Pasilla vs Poblano: We Found the Best

Well, it’s not a secret that Mexican cuisine has some of the most interesting spices among the world’s gastronomy. But have you ever wondered why dishes like chiles rellenos, enchiladas and Mole sauces have such a unique and delicious flavor? It’s all because of peppers!

In Mexico, the two most popular types of peppers are pasilla and poblano peppers. Although they look similar, these two peppers are different in the way they look, taste and the dishes they’re used in. Let’s explore the differences in more detail.

  • Pasilla peppers, also known as chile negro, are about 4 to 5 inches long and skinny, dark brown, almost black color. They are sweet and mild with a smoky flavor. Pasilla peppers can add a unique flavor to fried and steamed dishes, quesadillas, tacos and salsas.
  • Poblanos, on the other hand, are very similar in shape and size, but they are dark green. Poblanos are very mild and sweet, with notes of earthy, spicy and smoky flavors. They are usually found in chiles rellenos, chilaquiles, sauces and stews.

When using pasilla or poblano peppers, it’s important to be aware of their different levels of heat. Pasillas are usually spicier than poblanos, with a Scoville Heat Unit (SHU) range of 1,000 to 2,500. Poblanos are much milder, with a SHU range of 1,000 to 1,500.

If you’re looking for a mild flavor, poblanos are your best bet. But if you’re looking for something with a bit more kick, pasilla peppers are your go-to.

When it comes to preparation, both chilis are easy to use and versatile. They can be added to both cooked and raw dishes, and they can be sauteed, roasted, grilled or dried. It all depends on your preference.

Pasilla Pepper

If you’re looking for a flavor-packed pepper to add depth and complexity to your favorite dishes, look no further than the pasilla pepper. This dark, mild chili pepper has a hint of raisin-like sweetness and a rich smoky flavor that can add an unmistakeable depth to any dish. Plus, with its medium heat level, the pasilla pepper is sure to please any palate. 

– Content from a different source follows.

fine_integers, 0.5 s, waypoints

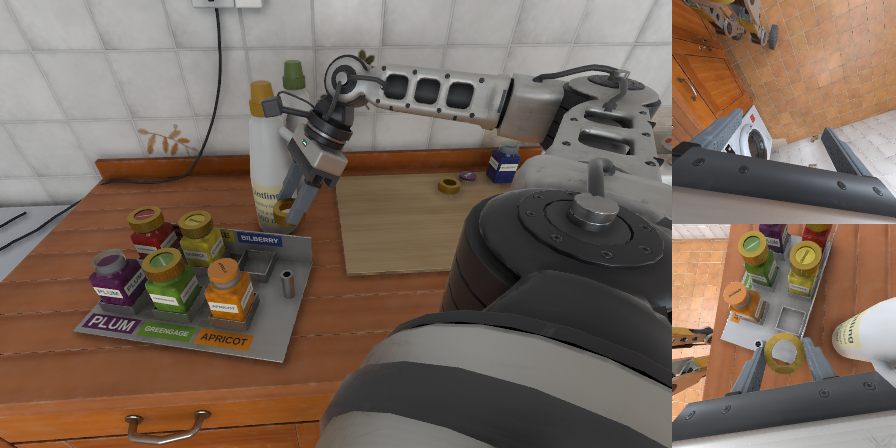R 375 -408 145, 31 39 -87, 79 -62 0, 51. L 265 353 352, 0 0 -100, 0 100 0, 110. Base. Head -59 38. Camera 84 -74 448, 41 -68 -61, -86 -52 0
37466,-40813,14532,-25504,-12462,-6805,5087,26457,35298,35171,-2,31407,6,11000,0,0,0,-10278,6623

Adding pasilla peppers to your cooking repertoire is easy. Whether you’re dicing and sautéing it or finely grinding it into a paste, the flavorful pasilla pepper is sure to become a kitchen staple. Its mild heat level may even inspire daring chefs to leave the jalapenos in the cabinet and reach for the pasilla instead. 

Try adding cooked and pureed pasilla peppers to your favorite stews and sauces. They can easily be used as a substitute for a variety of peppers, including ancho and mulato. Or, you could use the unique flavor of pasilla peppers to step up your taco game. When simmered in oil, the pasilla pepper develops a deep, mildly smoky flavor that you won’t get from chili powder. 

No matter where you live, you’ll find that adding pasilla peppers to your dishes will enhance the flavor and add heat without overwhelming the palate. It’s time to give your cooking a flavor upgrade with the pasilla pepper.

Poblano Pepper

For some, the poblano pepper may be an unfamiliar ingredient. But with its bold yet mild flavor, this pepper is quickly gaining recognition in kitchens across the world.

Like other peppers, the poblano is part of the capsicum family. It’s relatively mild, registering a 2,500 to 3,000 Scoville Heat Unit score (for comparison, jalapeno peppers register at 2,500 to 8,000 SHU). The poblano pepper is dark green in color and measures roughly 4 to 7 inches in length. Regardless of its heat level, it has a unique flavor that makes it a perfect choice for many dishes.

The poblano is a staple in Mexican cuisine, often used to stuff chiles rellenos and to make mole sauce. But this pepper’s versatility doesn’t stop there. Poblanos are delicious when diced and cooked with eggs, added to soups, braised with meat, cooked into a creamy sauce, roasted and served alongside your favorite steak, or sliced into strips for salads.

Poblanos also hold their shape which often makes them a popular choice for grilling. To get the most out of their flavor, give the peppers a light char over a medium-high flame. Then simply dice them, mix with your favorite seasoning, and you’ll enjoy a flavor packed complement to any meal.

The next time you’re in the grocery store or farmers market, take a few minutes to look out for poblano peppers. Their unique flavor is sure to be a welcome addition to your next dish.

Pasilla vs poblano peppers can make all the difference in your recipes. They bring flavor, spice and color to any dish, and they can make all the difference in a meal. So if you’re looking for something to add a bit of flavor and spice to your dishes, reach for pasilla and poblano peppers!